Let's document this claim. The organization which oversees more snow-covered terrain than any other on the North American continent is the famous Royal Canadian Mounted Police. Listen to Sergeant Howey of “G” Division, responsible for law and order in the Arctic:
“Skies are not used for our patrol work in the North. All winter patrols are carried out by dog teams, and the members of the force are equipped with snowshoes. When snow conditions are adverse, the member has to break trail by snow shoeing in front of the team.”
A pair of skies would not push aside enough snow to permit a Pekinese to pass, much less a string of robust Huskies. Skis are synthetic devices and their surface is narrow. Snowshoes, by contrast, are molded after the pads which nature gave the lynx and caribou. Their webbing is like a huge paw.
A wayfarer toting his grub dares not rely on skies, for it is difficult to stay upright even with shoulders free. This anchors skiers to lodges and inns. They rarely get into the real wilderness because they cannot take food and shelter with them.
A further example of the decadence of skiing is the vast assortment of lifts, tows, drags, and escalators at virtually all ski resorts. Every last breath of exercise is gone from the sport. Your skier never actually sees the pageant of the solitudes in winter. He is hoisted uphill in an armchair and glides back down on a pair of planks. The majesty of the Sierras, the Rockies, or the Appalachians is to him a fuzzy blur of green and white.
The snowshoer, on the other hand, moves at a leisurely but dependable pace. He can watch Chinook fingerlings through the glazed ice of a creek; he studies in fascination where elk have “yarded” to stand off marauding wolves. He kneels to note the footpad of the cougar and the glutton. He looks for activity around the frozen turret of mud and branches in which a beaver family waits out the siege of snow and cold.
I remember the half-breed trapper near the Alaska-Yukon international line who tried out skis at the urging of our downhill enthusiast. That night the splintered hickory slats fed the trapper's campfire. “No good on trail,” he explained. “OK going down. Uphill or on level, better in bare feet.”
This, in a nub, is what ails skies. On the descent they are marvelous-that is, unless you must pack supplies. Otherwise, they might as well be chopped into kindling to heat the noonday soup.

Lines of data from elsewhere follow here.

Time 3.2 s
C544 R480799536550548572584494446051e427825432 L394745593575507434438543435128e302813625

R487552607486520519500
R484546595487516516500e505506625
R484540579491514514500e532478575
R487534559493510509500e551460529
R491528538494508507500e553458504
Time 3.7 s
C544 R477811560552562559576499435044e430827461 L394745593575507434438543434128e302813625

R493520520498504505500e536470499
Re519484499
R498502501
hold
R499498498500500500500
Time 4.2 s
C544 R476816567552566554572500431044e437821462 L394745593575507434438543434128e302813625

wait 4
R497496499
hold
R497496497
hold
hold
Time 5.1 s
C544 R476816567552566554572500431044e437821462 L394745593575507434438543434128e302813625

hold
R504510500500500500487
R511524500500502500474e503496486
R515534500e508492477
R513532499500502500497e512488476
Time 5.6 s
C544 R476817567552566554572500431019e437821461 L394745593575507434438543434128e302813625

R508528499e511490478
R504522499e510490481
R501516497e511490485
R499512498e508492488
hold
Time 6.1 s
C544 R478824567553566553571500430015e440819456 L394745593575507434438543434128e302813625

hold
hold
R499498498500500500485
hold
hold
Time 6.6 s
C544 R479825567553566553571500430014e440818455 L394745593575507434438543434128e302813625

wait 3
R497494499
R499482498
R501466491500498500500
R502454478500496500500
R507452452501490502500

Skiers themselves prove this when they refuse to ski back up to the summit. The downhill glide is all that interest them.
The skier probably looks disdainfully at snow shoeing. To him it may seem mundane and dull. This is because he never has slogged comfortably through groves heavy with gleaming new snow or plowed a trail for fourteen frisky sled dogs, their bushy tails waving like plumes. Can the artificial sensation of skiing compare with such a vivid experience.

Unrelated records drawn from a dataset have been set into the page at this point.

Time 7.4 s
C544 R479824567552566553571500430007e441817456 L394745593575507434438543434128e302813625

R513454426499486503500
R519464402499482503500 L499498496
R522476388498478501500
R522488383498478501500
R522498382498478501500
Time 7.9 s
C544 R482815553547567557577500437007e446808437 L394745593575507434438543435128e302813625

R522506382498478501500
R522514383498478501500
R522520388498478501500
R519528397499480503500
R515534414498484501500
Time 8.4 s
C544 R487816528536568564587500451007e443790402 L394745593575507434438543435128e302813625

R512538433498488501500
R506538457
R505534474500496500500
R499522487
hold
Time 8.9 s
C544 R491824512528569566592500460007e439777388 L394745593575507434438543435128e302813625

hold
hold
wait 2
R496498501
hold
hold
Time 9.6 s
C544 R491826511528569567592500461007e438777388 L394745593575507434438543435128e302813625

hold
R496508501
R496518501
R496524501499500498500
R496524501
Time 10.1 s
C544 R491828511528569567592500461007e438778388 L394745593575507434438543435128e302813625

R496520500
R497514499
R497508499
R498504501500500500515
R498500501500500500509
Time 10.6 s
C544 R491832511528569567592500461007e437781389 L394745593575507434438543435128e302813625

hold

Your true Northerner would no more set up his wife and children in a place where skies were the sole means of exit than he would leave a roof off his cabin. He would be uncertain, and rightly so, of their chances of getting safely to a doctor or school. Indeed, you can look intently in the Arctic and never see a pair of skies, although snowshoes are stacked in the “corner” of every hut, barracks, and igloo. To these hardy people snowshoes are transportation, skis merely a gadget.

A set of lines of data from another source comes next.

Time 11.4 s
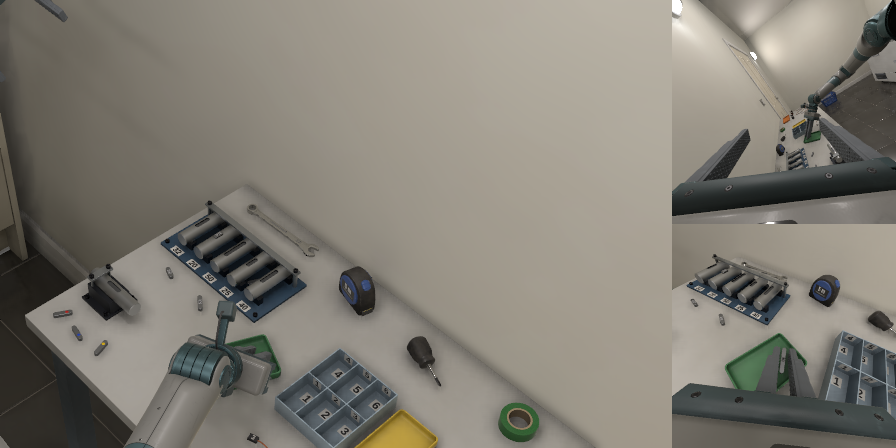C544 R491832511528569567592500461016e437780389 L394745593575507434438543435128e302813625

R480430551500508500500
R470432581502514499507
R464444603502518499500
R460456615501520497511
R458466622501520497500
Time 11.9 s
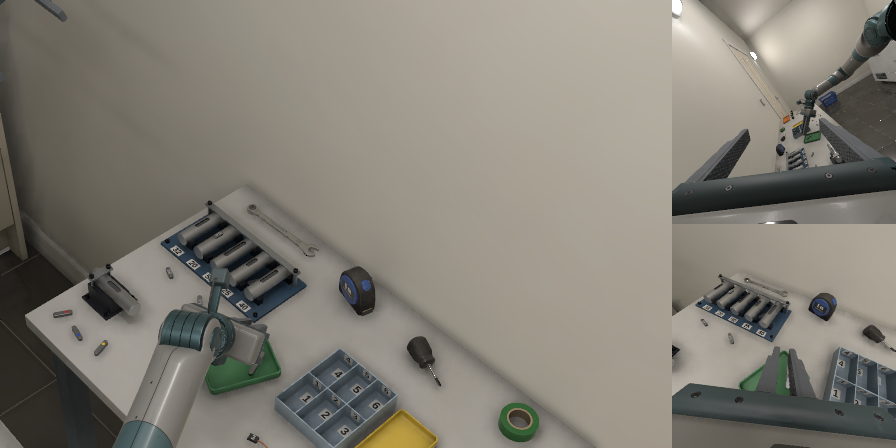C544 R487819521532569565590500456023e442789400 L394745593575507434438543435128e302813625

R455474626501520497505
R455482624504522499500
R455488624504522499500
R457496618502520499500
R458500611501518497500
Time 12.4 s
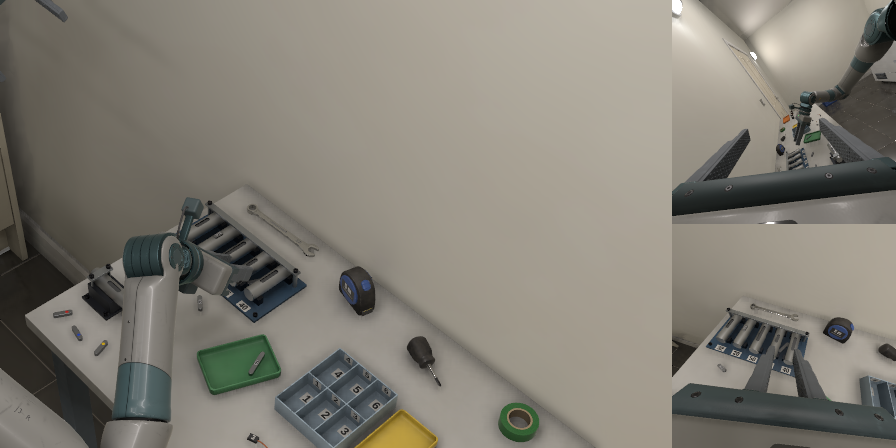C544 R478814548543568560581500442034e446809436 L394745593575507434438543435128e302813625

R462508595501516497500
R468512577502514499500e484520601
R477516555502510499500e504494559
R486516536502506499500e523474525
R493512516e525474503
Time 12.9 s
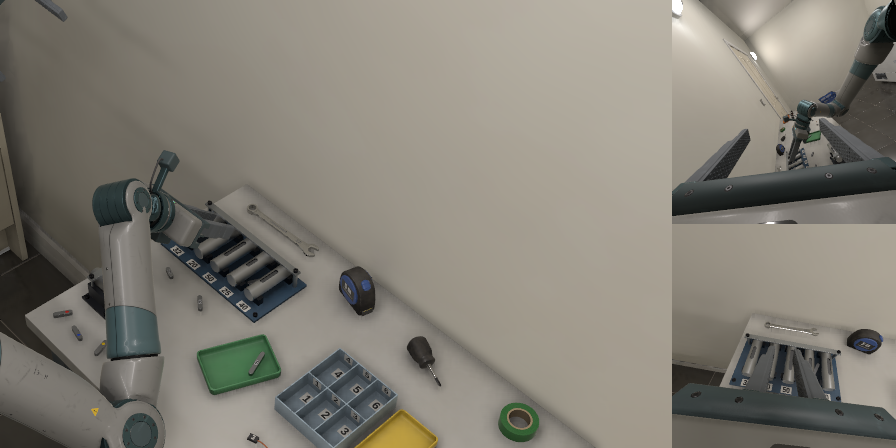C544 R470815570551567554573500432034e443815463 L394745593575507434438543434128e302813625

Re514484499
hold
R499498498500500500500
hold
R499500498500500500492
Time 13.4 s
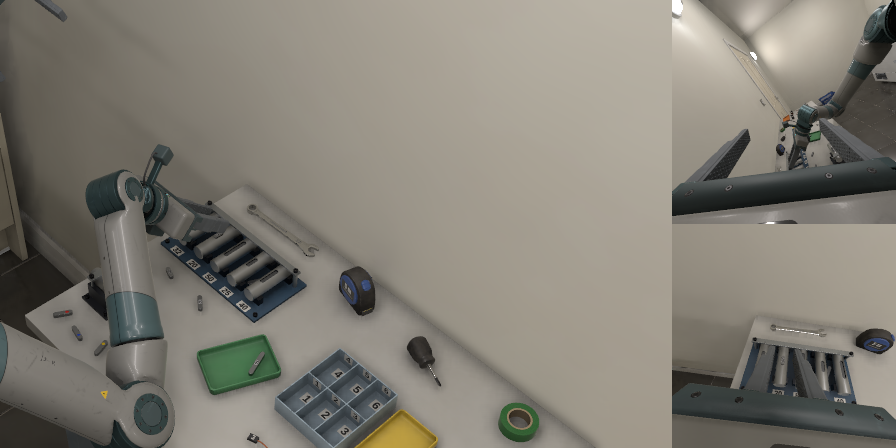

Skies may offer brief exhilaration, but the snowshoe helps unlock the secrets of the wilderness. It is a way to travel, and its users do not have to cling to lifts and tows. They get across country on their own.
The Mounties have a standard joke about the Englishman who was posted for duty at Fort Chipewyan. “Hi say, old chap, the recruit is alleged to have asked, “what keeps your feet warmer in winter-moccasins or snowshoes?”
Of course, even the rawest novice in his red coat would know that there's not warmth in skis!